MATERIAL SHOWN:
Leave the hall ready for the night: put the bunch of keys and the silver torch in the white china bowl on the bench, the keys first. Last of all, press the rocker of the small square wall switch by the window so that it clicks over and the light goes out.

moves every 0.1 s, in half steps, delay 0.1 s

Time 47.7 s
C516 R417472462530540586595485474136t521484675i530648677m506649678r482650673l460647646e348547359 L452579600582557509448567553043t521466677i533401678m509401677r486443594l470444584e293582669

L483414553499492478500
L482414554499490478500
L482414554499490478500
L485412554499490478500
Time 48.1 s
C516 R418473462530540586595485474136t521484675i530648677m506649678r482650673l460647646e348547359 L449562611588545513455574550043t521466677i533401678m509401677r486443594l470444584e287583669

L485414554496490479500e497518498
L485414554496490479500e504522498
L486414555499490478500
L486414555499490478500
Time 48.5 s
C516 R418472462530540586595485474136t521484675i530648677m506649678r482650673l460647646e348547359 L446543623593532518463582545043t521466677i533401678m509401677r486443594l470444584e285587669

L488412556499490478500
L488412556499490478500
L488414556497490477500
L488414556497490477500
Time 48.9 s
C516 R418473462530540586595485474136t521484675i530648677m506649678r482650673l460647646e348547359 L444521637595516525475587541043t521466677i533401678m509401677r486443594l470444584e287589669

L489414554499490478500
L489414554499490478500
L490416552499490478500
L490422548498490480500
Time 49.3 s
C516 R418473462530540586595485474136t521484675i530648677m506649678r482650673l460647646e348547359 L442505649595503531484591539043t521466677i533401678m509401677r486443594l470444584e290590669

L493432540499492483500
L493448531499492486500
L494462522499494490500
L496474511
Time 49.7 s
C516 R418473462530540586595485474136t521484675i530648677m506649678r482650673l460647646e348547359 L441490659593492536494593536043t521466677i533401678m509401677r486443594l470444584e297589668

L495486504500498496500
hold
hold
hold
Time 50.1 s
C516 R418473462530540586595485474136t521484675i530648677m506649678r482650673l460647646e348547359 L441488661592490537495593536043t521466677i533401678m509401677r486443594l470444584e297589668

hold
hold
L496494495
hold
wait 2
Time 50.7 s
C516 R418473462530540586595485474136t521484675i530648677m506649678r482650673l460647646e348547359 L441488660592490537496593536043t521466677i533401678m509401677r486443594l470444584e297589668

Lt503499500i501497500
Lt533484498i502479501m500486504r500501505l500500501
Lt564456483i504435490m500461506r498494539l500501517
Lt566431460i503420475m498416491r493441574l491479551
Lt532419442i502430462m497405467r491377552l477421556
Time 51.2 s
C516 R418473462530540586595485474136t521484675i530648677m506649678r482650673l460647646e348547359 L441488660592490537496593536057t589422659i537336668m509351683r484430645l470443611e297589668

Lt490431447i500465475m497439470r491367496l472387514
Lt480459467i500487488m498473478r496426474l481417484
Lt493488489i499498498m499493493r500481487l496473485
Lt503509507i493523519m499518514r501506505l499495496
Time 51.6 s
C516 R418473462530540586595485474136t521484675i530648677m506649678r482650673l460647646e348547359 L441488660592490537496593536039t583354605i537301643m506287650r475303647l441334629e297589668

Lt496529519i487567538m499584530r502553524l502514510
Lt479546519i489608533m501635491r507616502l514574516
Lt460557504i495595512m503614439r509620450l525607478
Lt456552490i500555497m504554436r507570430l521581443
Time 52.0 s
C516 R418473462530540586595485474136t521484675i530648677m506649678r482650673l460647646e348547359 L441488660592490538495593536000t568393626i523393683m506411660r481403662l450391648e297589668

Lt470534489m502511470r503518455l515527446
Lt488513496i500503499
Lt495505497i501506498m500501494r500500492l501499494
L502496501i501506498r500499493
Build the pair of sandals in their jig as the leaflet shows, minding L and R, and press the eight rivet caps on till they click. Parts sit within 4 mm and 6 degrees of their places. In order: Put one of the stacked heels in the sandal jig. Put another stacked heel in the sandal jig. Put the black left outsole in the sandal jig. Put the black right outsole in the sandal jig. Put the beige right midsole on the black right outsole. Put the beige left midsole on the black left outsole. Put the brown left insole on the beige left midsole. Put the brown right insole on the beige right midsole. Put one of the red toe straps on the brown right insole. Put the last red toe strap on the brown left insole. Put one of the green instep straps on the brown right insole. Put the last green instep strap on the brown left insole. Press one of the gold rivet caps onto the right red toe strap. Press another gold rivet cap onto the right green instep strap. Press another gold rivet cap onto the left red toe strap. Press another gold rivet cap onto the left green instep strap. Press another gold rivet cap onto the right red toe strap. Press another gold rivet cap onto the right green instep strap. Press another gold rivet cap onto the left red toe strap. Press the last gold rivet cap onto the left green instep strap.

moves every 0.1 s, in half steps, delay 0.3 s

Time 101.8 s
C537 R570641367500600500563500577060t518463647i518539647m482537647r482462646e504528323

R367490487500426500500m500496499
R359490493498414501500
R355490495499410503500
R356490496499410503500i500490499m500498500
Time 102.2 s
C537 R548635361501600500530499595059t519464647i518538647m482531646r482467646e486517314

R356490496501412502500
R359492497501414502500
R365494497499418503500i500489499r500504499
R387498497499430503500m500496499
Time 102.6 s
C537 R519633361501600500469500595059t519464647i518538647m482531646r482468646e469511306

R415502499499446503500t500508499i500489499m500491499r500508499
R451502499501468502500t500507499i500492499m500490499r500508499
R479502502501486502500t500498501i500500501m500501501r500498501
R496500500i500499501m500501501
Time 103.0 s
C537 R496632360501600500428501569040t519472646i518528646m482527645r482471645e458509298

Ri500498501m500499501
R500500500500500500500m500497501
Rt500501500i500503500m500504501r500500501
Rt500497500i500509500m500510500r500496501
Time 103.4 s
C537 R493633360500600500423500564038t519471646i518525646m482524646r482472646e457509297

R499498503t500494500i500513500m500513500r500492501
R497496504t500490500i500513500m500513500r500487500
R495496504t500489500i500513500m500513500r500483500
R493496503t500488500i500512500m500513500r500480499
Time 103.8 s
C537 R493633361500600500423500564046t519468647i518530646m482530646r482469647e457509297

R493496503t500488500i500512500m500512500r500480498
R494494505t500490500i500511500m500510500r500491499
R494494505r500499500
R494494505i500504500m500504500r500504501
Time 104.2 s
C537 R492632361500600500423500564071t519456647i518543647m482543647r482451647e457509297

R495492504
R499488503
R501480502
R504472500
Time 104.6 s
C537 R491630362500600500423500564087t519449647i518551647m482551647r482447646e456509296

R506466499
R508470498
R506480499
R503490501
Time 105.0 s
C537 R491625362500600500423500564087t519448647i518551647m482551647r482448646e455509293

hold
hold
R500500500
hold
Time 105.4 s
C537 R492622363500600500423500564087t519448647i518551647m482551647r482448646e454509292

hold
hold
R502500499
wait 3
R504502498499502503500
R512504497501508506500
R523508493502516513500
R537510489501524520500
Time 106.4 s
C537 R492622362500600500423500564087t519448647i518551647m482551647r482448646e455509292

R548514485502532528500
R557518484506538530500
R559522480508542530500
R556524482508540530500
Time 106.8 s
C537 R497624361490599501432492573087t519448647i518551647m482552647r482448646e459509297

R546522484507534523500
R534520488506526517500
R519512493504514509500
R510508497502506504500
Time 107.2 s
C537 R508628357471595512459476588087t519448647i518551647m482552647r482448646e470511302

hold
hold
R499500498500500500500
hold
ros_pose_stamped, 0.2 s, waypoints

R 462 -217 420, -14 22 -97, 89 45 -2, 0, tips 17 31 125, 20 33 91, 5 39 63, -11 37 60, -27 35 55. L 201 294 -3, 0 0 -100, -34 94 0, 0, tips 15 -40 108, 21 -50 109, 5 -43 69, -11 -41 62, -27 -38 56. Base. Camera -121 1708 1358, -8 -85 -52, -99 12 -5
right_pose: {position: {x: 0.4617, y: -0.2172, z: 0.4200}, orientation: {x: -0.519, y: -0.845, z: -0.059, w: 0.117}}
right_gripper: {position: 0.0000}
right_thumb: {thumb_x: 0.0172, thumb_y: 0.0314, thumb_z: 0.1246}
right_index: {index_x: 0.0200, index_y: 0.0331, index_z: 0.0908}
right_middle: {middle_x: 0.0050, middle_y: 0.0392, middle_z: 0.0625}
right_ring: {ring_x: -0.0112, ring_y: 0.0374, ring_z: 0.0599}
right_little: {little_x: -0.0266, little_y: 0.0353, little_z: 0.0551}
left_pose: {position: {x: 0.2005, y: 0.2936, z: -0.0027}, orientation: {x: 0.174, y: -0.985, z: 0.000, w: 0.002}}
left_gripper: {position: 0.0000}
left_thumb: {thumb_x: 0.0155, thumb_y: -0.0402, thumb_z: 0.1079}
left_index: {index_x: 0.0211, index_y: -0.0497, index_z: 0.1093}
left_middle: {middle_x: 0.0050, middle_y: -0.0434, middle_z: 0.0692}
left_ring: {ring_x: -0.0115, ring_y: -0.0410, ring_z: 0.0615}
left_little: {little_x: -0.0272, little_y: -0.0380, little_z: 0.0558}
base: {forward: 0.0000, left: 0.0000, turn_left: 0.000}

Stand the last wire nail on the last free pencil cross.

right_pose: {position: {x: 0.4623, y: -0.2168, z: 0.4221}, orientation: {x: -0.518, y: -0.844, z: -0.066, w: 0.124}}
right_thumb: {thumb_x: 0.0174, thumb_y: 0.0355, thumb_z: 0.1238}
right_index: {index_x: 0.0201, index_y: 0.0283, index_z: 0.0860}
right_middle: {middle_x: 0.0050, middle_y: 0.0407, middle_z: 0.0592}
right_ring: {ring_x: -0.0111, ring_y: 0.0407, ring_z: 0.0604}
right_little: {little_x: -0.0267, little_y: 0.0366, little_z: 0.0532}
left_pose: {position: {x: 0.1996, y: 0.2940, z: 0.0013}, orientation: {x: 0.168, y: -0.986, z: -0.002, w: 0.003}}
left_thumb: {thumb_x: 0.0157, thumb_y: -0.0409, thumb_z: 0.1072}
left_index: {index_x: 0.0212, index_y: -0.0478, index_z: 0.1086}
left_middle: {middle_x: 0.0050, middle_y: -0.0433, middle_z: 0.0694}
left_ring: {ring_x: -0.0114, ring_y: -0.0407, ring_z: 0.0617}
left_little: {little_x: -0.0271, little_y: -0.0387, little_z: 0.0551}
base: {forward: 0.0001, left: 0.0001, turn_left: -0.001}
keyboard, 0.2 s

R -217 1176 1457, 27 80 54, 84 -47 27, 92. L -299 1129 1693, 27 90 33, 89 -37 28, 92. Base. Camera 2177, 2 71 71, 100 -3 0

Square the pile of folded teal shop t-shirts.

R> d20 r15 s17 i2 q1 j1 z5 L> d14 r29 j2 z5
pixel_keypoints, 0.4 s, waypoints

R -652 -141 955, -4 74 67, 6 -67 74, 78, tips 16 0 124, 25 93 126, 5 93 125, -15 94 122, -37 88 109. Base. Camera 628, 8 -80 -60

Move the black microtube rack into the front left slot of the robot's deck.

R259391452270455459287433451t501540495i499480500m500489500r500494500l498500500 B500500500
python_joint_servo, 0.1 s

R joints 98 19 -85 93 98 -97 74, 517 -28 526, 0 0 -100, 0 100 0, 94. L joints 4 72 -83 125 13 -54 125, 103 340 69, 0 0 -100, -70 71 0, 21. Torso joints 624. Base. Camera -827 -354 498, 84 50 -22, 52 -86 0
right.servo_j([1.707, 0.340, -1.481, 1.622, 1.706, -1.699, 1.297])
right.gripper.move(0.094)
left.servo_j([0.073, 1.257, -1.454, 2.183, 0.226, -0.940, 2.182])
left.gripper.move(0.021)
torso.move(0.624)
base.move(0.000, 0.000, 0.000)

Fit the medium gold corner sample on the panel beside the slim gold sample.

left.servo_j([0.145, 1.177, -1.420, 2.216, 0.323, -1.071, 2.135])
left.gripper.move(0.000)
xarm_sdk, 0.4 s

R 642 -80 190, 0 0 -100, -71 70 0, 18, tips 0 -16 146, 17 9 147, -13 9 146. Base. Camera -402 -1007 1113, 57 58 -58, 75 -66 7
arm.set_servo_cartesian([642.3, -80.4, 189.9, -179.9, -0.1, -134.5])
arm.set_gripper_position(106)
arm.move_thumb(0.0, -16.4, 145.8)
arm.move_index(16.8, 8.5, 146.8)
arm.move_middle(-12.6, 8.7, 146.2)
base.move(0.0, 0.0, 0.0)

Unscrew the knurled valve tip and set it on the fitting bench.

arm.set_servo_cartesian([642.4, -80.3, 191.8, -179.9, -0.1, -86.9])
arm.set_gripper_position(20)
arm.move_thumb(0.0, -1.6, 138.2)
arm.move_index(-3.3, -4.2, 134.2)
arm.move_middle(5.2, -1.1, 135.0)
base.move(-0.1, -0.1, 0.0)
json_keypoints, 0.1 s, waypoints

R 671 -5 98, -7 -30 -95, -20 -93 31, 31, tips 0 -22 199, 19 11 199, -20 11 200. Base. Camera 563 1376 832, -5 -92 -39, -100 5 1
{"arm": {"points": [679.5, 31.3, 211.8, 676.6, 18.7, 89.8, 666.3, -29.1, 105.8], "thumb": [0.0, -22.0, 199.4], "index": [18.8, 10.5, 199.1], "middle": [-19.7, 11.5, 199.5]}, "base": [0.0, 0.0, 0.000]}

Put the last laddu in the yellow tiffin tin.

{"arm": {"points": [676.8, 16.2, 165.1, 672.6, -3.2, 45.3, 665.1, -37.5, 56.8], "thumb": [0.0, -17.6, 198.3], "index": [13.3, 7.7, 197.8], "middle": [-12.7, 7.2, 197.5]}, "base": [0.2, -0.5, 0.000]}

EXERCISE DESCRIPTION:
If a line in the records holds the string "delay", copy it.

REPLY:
moves every 0.1 s, in half steps, delay 0.1 s
moves every 0.1 s, in half steps, delay 0.3 s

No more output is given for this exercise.